Há leis que caem na graça popular e transitam sem qualquer incidente com relação a sua execução, embora carreguem acentuada dose de restrição ao comportamento coletivo. Trata-se de uma ferramenta eficiente e garantidora dos direitos e das liberdades dos cidadãos. A lei antifumo “pegou” nos Estados de São Paulo e Rio de Janeiro, que possuem regulamentação desde 2009 e, ao que tudo indica, a legislação federal não encontrará qualquer obstáculo para ser cumprida por parte da coletividade, por ser conveniente, oportuna e necessária. A lei tem um papel regulador no fenômeno social justamente para buscar uma concepção de sociedade justa, além de sua força coercitiva, onde todos são iguais perante ela e sua eficácia atinge erga omnes, compreendendo aqui o direito de uma pessoa exigir a obediência de outras.
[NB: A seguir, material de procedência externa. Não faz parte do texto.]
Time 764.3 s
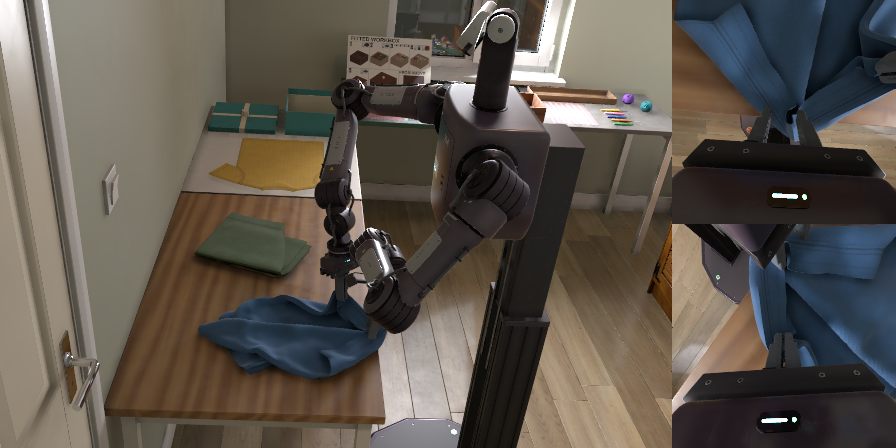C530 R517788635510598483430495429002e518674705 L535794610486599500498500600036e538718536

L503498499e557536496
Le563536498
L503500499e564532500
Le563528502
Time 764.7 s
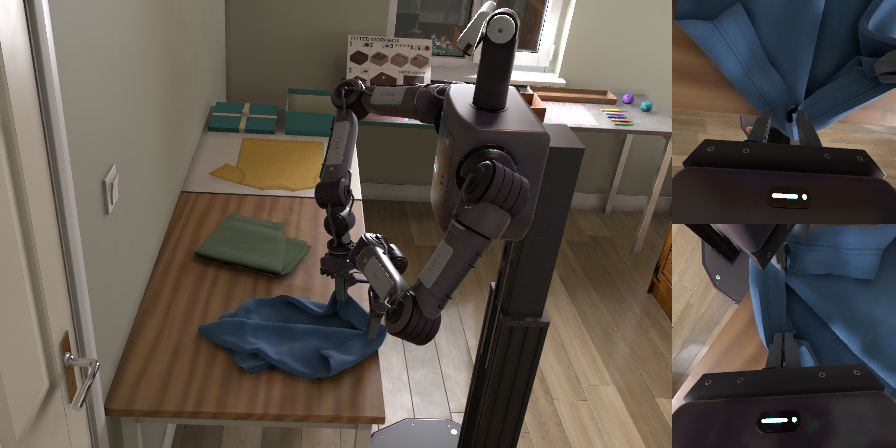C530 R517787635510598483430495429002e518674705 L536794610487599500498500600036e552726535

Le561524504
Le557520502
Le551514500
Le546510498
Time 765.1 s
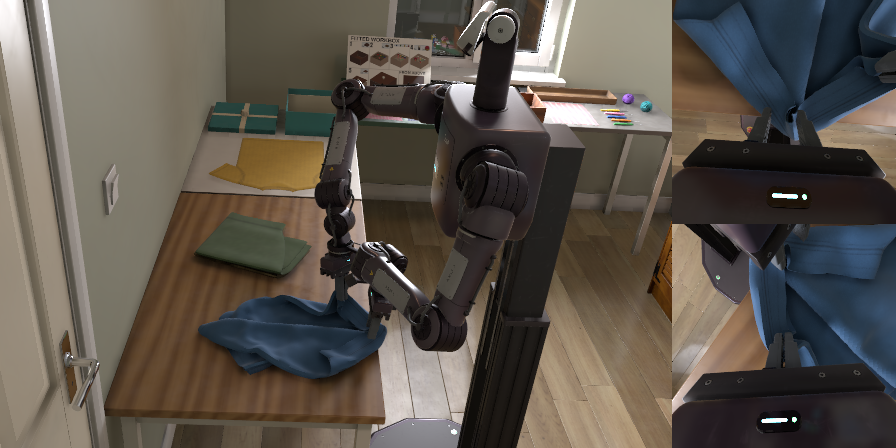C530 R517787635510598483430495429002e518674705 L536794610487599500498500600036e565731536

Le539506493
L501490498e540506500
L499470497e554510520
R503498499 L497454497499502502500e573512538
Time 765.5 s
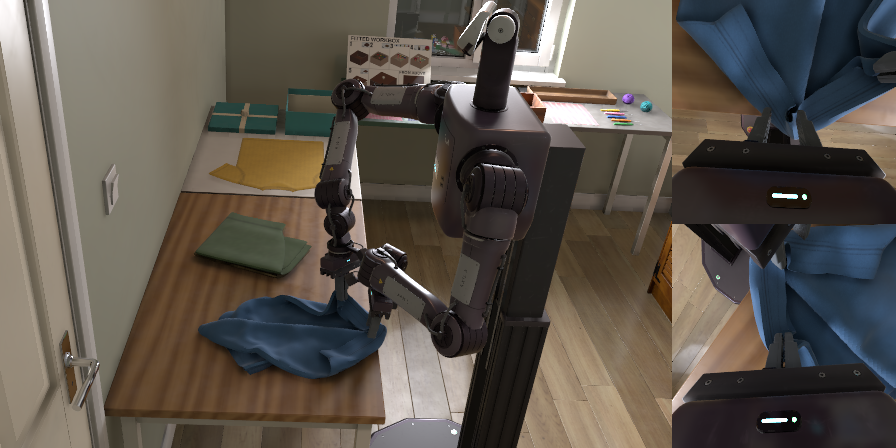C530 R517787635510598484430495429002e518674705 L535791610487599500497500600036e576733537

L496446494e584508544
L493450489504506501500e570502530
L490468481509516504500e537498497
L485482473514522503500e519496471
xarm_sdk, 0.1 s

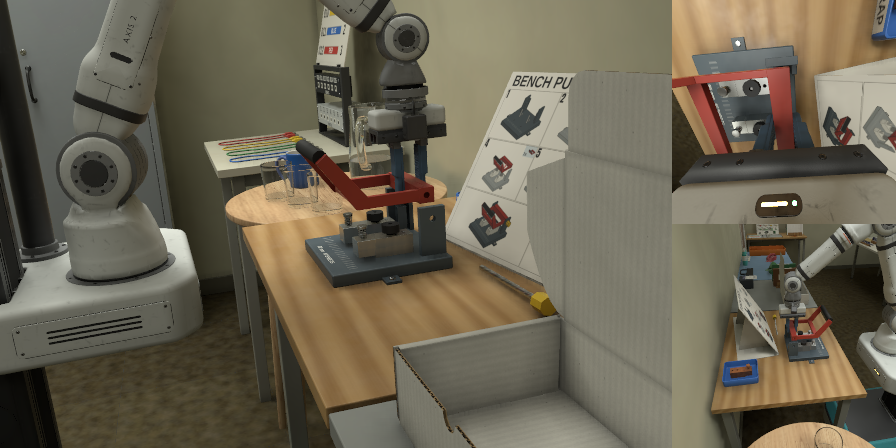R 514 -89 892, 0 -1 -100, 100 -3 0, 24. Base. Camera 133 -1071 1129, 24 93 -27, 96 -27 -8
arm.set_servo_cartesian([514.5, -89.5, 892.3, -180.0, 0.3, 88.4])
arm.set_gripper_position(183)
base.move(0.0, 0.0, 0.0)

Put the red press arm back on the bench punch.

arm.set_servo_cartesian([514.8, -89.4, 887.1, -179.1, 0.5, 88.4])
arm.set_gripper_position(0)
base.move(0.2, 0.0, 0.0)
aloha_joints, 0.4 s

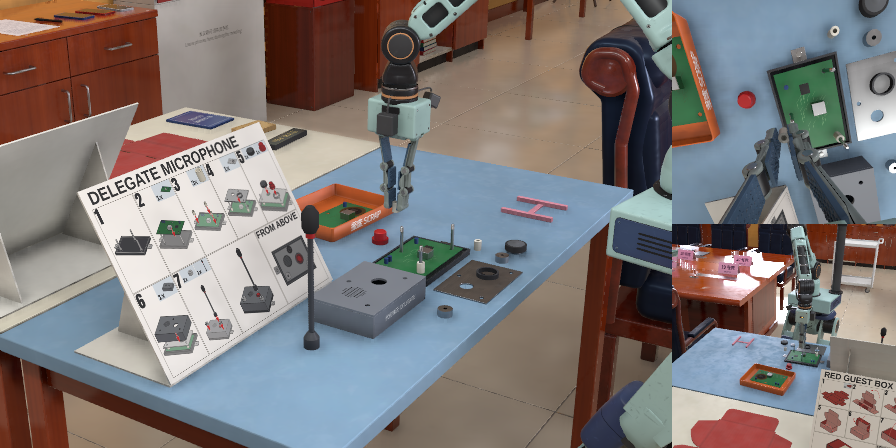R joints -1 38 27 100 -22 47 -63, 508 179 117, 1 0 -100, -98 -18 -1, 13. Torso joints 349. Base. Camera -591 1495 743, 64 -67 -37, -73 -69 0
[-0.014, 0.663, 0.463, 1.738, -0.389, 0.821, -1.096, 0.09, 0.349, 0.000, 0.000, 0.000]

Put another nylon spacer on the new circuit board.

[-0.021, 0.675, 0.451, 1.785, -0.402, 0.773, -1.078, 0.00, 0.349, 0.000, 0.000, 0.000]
A lei só se encontra em sintonia com o consenso popular quando privilegia o bem-estar social ou quando apresenta propostas que possam atender as necessidades básicas e fundamentais previstas na Constituição Federal, além de abrir caminho para a atuação da justiça distributiva, com atendimento de todas as pretensões de uma sociedade. Não se pode olvidar que a fonte originária da construção de um regramento é o anseio do povo, representado por manifestações reiteradas, já testadas suficientemente e que necessita somente da homologação do Estado.
Eudes Quintino de Oliveira Júnior, promotor de justiça aposentado/SP, mestre em direito público, pós-doutorado em ciências da saúde, membro Relator ad hoc da CONEP/CNS/MS, reitor da Unorp;
Pedro Bellentani Quintino de Oliveira, bacharel em Direito pela Universidade Mackenzie, advogado, mestrando em Direito pela Unesp/Franca.
[1] Maximiliano, Carlos. Hermenêutica e aplicação do direito. Rio de Janeiro: Forense, 2006, p. 125.